Maternal and child mortality remain high in Benin despite improvements over the past two decades. The country has an unmet need for reproductive, maternal, neonatal, and children’s health (RMNCH) services—including malaria prevention for pregnant women, family planning counseling and contraceptives, and treatment of malaria and diarrhea in young children.

Commercial, non-profit, and faith-based health facilities, practitioners, and pharmacies could fill this gap. But Benin’s private health sector has long underperformed due to uneven service quality and a regulatory environment that makes it hard to register, get accredited, advertise, or set prices. Low- and middle-income people especially suffer, as those with means typically seek health services outside the country.

The Approach

To improve health outcomes in Benin for women and children, Abt leads the USAID Private Sector Health Partnership Activity (PSHPA), building on our previous private sector analyses and engagement in the country. To professionalize service quality, the project spearheads training-of-trainers in private health facilities on topics like emergency obstetric and newborn care as well as identification and treatment of gender-based violence. PSHPA also has revitalized public-private partnerships for acquiring anti-malarial products and managing biomedical waste.

Abt mentors private sector facilities on how to reliably report patient statistics to national databases. The project also expanded the technical and business capacity of a new private sector umbrella association, the Plateforme du Secteur Privé de la Santé (PSSP)—a subcontractor to PSHPA. PSSP now can support registration and accreditation for its members and advocate for changes in laws and regulations affecting the private sector.

The Results

Over five years, more than 95 percent of Benin’s private RMNCH health facilities received training and technical assistance from PSHPA. Accreditation processes mid-project found that provider competency levels at these facilities soared from an average 15 percent to more than 75 percent following PSHPA support. Over the life of the project, the rate at which private health facilities submitted complete health data to the national DHIS2 database tripled from 15 percent to more than 45 percent. 
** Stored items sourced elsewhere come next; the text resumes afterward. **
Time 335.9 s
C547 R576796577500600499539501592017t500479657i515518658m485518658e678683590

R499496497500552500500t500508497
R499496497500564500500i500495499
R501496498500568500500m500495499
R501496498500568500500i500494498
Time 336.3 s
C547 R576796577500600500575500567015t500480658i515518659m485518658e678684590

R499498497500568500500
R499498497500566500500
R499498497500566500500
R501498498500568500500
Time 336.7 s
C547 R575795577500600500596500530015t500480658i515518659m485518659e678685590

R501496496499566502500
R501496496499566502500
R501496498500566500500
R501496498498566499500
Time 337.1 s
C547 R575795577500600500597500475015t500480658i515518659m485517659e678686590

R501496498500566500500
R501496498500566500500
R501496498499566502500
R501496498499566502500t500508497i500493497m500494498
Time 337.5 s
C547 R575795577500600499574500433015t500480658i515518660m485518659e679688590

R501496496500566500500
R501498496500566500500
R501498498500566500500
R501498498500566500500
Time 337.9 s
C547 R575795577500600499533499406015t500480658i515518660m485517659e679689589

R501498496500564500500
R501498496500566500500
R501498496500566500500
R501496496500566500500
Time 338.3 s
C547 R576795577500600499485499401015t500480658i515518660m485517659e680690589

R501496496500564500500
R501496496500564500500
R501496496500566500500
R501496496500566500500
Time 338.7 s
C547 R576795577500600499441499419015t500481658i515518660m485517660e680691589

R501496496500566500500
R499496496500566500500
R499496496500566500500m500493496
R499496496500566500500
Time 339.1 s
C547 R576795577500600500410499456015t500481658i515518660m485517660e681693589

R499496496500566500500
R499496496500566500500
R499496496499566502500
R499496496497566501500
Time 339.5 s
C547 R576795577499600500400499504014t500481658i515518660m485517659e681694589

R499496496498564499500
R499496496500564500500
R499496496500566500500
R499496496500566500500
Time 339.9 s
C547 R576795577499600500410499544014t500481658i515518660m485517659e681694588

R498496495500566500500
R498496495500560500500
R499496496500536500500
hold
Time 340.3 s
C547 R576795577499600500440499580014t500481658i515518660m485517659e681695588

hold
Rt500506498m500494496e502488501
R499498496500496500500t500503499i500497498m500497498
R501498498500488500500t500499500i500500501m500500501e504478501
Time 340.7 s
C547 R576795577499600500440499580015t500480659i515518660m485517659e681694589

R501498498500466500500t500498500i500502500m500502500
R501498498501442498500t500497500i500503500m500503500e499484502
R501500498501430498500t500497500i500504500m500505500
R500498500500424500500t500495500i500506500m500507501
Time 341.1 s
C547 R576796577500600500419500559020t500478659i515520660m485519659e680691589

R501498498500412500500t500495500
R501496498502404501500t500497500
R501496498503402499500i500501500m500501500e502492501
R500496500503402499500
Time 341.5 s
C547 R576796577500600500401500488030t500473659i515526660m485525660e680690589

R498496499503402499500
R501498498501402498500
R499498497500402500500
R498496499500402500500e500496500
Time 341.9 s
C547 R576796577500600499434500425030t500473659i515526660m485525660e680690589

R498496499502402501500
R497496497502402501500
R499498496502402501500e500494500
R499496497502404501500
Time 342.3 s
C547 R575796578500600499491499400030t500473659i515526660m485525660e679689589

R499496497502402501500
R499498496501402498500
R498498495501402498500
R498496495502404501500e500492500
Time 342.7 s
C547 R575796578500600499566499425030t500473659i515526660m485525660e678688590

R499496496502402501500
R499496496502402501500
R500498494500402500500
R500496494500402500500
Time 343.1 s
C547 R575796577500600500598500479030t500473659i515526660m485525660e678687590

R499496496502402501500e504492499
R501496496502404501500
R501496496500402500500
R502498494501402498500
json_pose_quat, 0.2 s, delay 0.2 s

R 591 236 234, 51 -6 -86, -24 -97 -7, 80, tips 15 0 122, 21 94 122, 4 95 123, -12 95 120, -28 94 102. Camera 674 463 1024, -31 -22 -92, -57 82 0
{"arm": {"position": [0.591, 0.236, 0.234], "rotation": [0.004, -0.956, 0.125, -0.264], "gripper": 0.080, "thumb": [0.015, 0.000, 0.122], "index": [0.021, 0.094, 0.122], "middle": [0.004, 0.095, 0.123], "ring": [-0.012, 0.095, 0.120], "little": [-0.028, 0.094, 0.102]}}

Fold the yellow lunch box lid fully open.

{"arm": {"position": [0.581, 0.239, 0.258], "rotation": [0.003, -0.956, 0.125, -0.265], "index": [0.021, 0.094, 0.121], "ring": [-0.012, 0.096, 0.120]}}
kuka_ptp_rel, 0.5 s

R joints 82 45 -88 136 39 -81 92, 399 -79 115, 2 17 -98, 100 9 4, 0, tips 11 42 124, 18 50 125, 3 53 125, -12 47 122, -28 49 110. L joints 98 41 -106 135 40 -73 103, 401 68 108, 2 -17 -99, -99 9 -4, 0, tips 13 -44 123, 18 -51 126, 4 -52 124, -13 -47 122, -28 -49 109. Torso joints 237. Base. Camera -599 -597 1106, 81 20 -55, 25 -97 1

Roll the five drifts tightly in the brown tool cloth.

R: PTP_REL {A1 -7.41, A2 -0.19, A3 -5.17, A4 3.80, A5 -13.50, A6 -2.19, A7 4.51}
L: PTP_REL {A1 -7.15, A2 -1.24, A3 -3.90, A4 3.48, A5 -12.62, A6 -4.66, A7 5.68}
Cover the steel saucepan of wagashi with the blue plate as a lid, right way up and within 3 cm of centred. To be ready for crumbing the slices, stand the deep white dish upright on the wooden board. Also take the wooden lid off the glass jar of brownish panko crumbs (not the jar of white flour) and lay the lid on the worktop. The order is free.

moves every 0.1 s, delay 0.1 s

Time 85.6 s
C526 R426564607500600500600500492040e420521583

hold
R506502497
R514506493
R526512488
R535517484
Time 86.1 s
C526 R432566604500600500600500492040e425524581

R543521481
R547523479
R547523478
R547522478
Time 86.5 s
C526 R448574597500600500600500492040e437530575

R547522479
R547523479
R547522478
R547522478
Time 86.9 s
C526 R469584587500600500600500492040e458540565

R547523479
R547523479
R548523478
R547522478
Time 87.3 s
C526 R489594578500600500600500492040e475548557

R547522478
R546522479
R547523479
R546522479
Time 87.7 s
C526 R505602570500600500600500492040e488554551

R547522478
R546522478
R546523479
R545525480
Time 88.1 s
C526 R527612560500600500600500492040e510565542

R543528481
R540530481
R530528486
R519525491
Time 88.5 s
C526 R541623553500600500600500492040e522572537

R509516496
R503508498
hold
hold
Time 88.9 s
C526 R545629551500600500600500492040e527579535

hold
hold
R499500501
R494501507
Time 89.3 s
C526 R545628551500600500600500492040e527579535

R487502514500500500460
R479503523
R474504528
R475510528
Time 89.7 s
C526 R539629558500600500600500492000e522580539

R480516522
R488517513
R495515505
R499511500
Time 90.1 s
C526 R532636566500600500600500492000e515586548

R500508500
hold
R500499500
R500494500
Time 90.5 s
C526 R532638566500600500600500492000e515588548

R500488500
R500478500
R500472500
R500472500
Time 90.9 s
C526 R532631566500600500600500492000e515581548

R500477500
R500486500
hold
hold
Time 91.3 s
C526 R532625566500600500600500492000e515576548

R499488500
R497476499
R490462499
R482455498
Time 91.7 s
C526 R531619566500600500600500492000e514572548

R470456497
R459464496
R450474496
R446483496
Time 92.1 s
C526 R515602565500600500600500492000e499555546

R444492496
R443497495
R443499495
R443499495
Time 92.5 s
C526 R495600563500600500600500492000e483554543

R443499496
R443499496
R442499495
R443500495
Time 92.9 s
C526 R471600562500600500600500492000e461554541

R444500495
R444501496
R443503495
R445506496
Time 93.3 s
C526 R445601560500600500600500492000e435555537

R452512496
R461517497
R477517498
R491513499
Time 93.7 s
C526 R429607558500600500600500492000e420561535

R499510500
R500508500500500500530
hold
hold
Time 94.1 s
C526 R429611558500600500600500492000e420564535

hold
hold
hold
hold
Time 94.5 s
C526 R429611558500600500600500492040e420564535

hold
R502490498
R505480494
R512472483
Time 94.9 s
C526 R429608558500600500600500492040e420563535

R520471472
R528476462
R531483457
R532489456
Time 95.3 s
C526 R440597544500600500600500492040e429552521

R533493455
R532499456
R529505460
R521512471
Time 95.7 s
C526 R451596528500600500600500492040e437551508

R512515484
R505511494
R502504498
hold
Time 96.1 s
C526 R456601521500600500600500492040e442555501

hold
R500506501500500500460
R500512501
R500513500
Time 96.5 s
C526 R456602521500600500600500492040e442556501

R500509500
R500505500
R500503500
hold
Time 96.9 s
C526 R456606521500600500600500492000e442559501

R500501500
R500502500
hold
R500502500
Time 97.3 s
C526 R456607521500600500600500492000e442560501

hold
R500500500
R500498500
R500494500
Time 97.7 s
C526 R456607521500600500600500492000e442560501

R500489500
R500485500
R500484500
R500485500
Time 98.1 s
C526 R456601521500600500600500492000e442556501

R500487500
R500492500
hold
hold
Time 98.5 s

PSSP now represents 20 private sector health associations and is considered the main private sector interlocutor with Benin’s Ministry of Health. In addition to Abt, it holds contracts with other implementing partners, including Unicef and the Belgian development agency. Health outcomes at private health facilities have improved, including the number of women receiving malaria prophylactics and uterotonics to reduce postpartum hemorrhage and the number of children treated for diarrhea.

Special EOP Event:

On June 1, 2023, the USAID’s Benin Private Sector Health Partnership Activity (PSHPA) – led by Abt Global – held its end of project event in Cotonou, Benin, celebrating five years of achievements (2018-2023). The event was held at the Benin Royal Hotel and attended by approximately 120 participants including USAID/Benin, Ministry of Health authorities, the National Agency for Primary Health Care (ANSSP), the PSSP (Benin’s Private Health Sector Platform), departmental health directors, health zone managers, and project beneficiaries. PSHPA’s Chief of Party, Jean-Placide Agbogba, technical staff from Abt, partners EnCompass and MCD, and the PSSP presented activity highlights, results, and lessons learned. The event showcased the private health sector’s contribution to improved Reproductive, Maternal, Newborn and Child Health (RMNCH) outcomes through increased access to and use of quality health products and services, in 34 health zones over the past five years.